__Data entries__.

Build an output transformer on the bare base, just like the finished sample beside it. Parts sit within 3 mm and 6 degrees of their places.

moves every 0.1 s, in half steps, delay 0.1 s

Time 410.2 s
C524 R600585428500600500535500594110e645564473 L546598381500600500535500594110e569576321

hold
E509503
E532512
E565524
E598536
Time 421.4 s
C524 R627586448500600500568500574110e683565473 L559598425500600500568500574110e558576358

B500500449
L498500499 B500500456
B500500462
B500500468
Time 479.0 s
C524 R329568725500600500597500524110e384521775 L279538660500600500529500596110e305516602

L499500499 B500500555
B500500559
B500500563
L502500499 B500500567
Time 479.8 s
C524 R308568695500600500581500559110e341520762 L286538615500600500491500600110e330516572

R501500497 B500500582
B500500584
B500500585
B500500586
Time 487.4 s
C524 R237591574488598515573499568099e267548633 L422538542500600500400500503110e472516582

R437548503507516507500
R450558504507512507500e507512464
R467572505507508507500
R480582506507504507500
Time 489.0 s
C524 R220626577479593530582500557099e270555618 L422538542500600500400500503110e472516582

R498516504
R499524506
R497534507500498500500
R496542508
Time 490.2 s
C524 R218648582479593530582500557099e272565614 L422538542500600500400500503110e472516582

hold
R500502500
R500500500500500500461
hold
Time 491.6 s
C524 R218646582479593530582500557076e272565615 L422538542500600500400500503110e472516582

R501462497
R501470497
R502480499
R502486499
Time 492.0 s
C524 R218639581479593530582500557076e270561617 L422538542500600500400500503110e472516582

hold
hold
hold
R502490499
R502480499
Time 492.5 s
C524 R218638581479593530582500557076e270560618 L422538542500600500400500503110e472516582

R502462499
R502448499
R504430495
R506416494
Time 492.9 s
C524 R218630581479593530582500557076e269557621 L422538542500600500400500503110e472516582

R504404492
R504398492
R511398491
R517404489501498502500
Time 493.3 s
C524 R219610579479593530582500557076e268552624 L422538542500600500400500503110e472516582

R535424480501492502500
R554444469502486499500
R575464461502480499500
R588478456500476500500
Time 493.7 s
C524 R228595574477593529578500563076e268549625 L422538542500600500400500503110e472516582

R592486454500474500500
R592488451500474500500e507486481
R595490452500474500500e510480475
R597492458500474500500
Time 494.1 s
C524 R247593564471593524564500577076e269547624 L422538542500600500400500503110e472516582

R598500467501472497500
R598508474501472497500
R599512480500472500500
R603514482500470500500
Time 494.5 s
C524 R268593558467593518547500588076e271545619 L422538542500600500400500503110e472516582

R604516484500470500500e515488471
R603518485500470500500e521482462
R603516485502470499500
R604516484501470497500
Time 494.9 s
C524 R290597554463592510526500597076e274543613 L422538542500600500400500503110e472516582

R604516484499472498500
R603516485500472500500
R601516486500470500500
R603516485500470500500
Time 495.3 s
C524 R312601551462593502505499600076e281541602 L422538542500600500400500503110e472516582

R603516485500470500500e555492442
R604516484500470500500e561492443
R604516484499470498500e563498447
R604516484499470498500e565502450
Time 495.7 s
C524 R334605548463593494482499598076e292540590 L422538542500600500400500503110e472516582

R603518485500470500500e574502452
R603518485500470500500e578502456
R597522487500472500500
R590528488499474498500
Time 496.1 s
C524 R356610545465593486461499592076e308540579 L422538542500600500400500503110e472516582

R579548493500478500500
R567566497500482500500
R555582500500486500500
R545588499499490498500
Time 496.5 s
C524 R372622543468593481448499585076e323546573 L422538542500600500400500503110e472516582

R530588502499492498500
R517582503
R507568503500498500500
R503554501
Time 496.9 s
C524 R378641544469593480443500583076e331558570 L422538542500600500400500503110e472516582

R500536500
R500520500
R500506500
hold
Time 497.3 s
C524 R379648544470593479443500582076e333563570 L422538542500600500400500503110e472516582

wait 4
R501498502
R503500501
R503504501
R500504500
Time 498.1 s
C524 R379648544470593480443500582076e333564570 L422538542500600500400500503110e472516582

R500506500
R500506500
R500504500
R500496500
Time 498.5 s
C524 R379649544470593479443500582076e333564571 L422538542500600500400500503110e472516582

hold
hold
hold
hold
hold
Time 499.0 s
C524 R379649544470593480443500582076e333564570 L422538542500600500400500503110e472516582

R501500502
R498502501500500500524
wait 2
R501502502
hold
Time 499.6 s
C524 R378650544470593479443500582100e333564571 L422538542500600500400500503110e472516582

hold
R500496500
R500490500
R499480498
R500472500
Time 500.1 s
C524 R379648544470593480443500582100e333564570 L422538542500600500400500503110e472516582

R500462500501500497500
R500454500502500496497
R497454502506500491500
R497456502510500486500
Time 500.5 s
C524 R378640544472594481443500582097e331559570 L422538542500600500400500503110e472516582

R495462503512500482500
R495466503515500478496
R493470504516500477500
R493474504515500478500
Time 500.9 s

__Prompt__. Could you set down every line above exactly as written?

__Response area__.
Build an output transformer on the bare base, just like the finished sample beside it. Parts sit within 3 mm and 6 degrees of their places.

moves every 0.1 s, in half steps, delay 0.1 s

Time 410.2 s
C524 R600585428500600500535500594110e645564473 L546598381500600500535500594110e569576321

hold
E509503
E532512
E565524
E598536
Time 421.4 s
C524 R627586448500600500568500574110e683565473 L559598425500600500568500574110e558576358

B500500449
L498500499 B500500456
B500500462
B500500468
Time 479.0 s
C524 R329568725500600500597500524110e384521775 L279538660500600500529500596110e305516602

L499500499 B500500555
B500500559
B500500563
L502500499 B500500567
Time 479.8 s
C524 R308568695500600500581500559110e341520762 L286538615500600500491500600110e330516572

R501500497 B500500582
B500500584
B500500585
B500500586
Time 487.4 s
C524 R237591574488598515573499568099e267548633 L422538542500600500400500503110e472516582

R437548503507516507500
R450558504507512507500e507512464
R467572505507508507500
R480582506507504507500
Time 489.0 s
C524 R220626577479593530582500557099e270555618 L422538542500600500400500503110e472516582

R498516504
R499524506
R497534507500498500500
R496542508
Time 490.2 s
C524 R218648582479593530582500557099e272565614 L422538542500600500400500503110e472516582

hold
R500502500
R500500500500500500461
hold
Time 491.6 s
C524 R218646582479593530582500557076e272565615 L422538542500600500400500503110e472516582

R501462497
R501470497
R502480499
R502486499
Time 492.0 s
C524 R218639581479593530582500557076e270561617 L422538542500600500400500503110e472516582

hold
hold
hold
R502490499
R502480499
Time 492.5 s
C524 R218638581479593530582500557076e270560618 L422538542500600500400500503110e472516582

R502462499
R502448499
R504430495
R506416494
Time 492.9 s
C524 R218630581479593530582500557076e269557621 L422538542500600500400500503110e472516582

R504404492
R504398492
R511398491
R517404489501498502500
Time 493.3 s
C524 R219610579479593530582500557076e268552624 L422538542500600500400500503110e472516582

R535424480501492502500
R554444469502486499500
R575464461502480499500
R588478456500476500500
Time 493.7 s
C524 R228595574477593529578500563076e268549625 L422538542500600500400500503110e472516582

R592486454500474500500
R592488451500474500500e507486481
R595490452500474500500e510480475
R597492458500474500500
Time 494.1 s
C524 R247593564471593524564500577076e269547624 L422538542500600500400500503110e472516582

R598500467501472497500
R598508474501472497500
R599512480500472500500
R603514482500470500500
Time 494.5 s
C524 R268593558467593518547500588076e271545619 L422538542500600500400500503110e472516582

R604516484500470500500e515488471
R603518485500470500500e521482462
R603516485502470499500
R604516484501470497500
Time 494.9 s
C524 R290597554463592510526500597076e274543613 L422538542500600500400500503110e472516582

R604516484499472498500
R603516485500472500500
R601516486500470500500
R603516485500470500500
Time 495.3 s
C524 R312601551462593502505499600076e281541602 L422538542500600500400500503110e472516582

R603516485500470500500e555492442
R604516484500470500500e561492443
R604516484499470498500e563498447
R604516484499470498500e565502450
Time 495.7 s
C524 R334605548463593494482499598076e292540590 L422538542500600500400500503110e472516582

R603518485500470500500e574502452
R603518485500470500500e578502456
R597522487500472500500
R590528488499474498500
Time 496.1 s
C524 R356610545465593486461499592076e308540579 L422538542500600500400500503110e472516582

R579548493500478500500
R567566497500482500500
R555582500500486500500
R545588499499490498500
Time 496.5 s
C524 R372622543468593481448499585076e323546573 L422538542500600500400500503110e472516582

R530588502499492498500
R517582503
R507568503500498500500
R503554501
Time 496.9 s
C524 R378641544469593480443500583076e331558570 L422538542500600500400500503110e472516582

R500536500
R500520500
R500506500
hold
Time 497.3 s
C524 R379648544470593479443500582076e333563570 L422538542500600500400500503110e472516582

wait 4
R501498502
R503500501
R503504501
R500504500
Time 498.1 s
C524 R379648544470593480443500582076e333564570 L422538542500600500400500503110e472516582

R500506500
R500506500
R500504500
R500496500
Time 498.5 s
C524 R379649544470593479443500582076e333564571 L422538542500600500400500503110e472516582

hold
hold
hold
hold
hold
Time 499.0 s
C524 R379649544470593480443500582076e333564570 L422538542500600500400500503110e472516582

R501500502
R498502501500500500524
wait 2
R501502502
hold
Time 499.6 s
C524 R378650544470593479443500582100e333564571 L422538542500600500400500503110e472516582

hold
R500496500
R500490500
R499480498
R500472500
Time 500.1 s
C524 R379648544470593480443500582100e333564570 L422538542500600500400500503110e472516582

R500462500501500497500
R500454500502500496497
R497454502506500491500
R497456502510500486500
Time 500.5 s
C524 R378640544472594481443500582097e331559570 L422538542500600500400500503110e472516582

R495462503512500482500
R495466503515500478496
R493470504516500477500
R493474504515500478500
Time 500.9 s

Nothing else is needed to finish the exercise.